New knowledge on human microbiome begins to impact practice

The first annual Dr. Ananda Prasad Lecture in Physiology highlighted the role of the human microbiome in health and disease.

Vincent B. Young, MD, PhD, connected the dots between physiology and clinical medicine at the first annual Dr. Ananda Prasad Lecture in Physiology on Friday.

“As a practicing clinician, you are touched upon by basic and translational research, and what you observe in the day-to-day care of patients informs both of those as well,” he said.

Dr. Young spoke about one of the most recent and highly publicized physiological discoveries to date: the human microbiome and its role in health and disease. He noted an exponential increase in the use of the word “microbiome” in the scientific literature and the lay press.

“Clinicians should think about this, not necessarily how it affects your day-to-day practice now, but how it may affect it more in the future,” said Dr. Young, a professor in the departments of internal medicine/infectious diseases and microbiology and immunology at the University of Michigan Medical School in Ann Arbor.

The microbiome is defined as the total community of microbes (e.g., bacteria, fungi, and viruses) and the given environment they inhabit, such as soil or the human body, he explained.

“The physiology of this community is very tied with our own physiology. … The number of genes inside these thousands of different types of microbes in you actually has a metabolic capacity that outstrips our own metabolic capacity by, depending on whose [estimates] you believe, at least an order of magnitude—maybe even two or three orders of magnitude,” Dr. Young said.

There are caveats to microbiome research, however. Researchers can study microbiota of different individuals in great detail and find differences between them, “but just because we see those differences, we don't know what the causation is,” Dr. Young said.

Despite the challenges of microbiome research, recent years have brought evidence in the fields of infectious diseases, cardiology, pharmacology, oncology, and endocrinology, he noted. Perhaps the most well-known impact of manipulating the human microbiome is in cases of recurrent Clostridium difficile, Dr. Young said.

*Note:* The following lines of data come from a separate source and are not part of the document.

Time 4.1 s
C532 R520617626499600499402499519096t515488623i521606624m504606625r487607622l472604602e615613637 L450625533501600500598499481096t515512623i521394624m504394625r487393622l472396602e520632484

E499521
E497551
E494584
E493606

When he asked the audience how many physicians have referred a patient with C. difficile to receive fecal microbiota transplant (FMT), many hands went up in the air. “That's pretty significant. If I had asked this five years ago, I'd probably, first of all, get a lot of weird looks, and then probably only a few hands [would] go up,” said Dr. Young.

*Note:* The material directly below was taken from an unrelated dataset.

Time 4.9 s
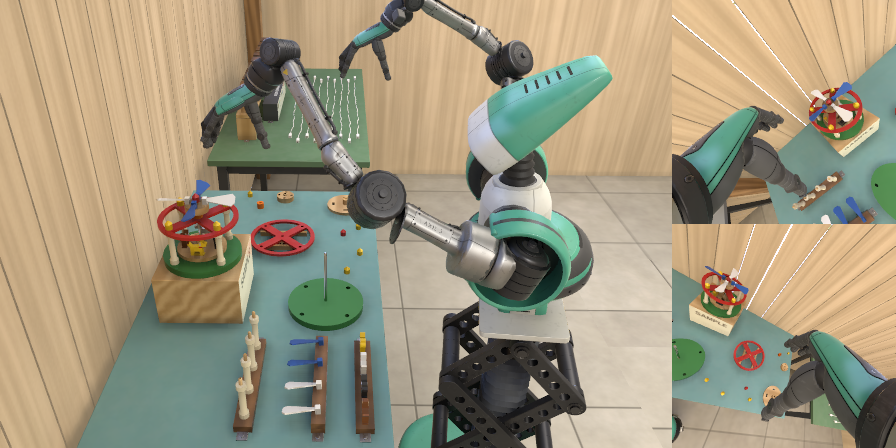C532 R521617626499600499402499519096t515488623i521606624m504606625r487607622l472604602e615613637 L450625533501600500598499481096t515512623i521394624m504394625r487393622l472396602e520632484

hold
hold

A clear shift happened in 2013, when a randomized controlled trial of FMT, published in the New England Journal of Medicine, saw positive results and was stopped early, he noted. “A lot of our interest in FMT came from this initial paper that only had 14 patients who got active treatment. … We've had a lot more studies now, and there was a recent meta-analysis that again backs this up. FMT has a much higher success rate for treating recurrent C. difficile infection as opposed to standard therapy, vancomycin,” he said.

How does this happen? “We assume we're restoring the microbiota,” said Dr. Young.

As researchers discover more and more associations between the status of the microbiome and various states of health and disease, physicians grow closer to the aim of precision health and providing customized care to patients, he said.

“We are just beginning to move from these associations to causation,” Dr. Young said. “Once we understand some of this causation and understand the structure and function of the microbiome, perhaps we can move to the point where we can intentionally manipulate the microbiota to … prevent and treat diseases.”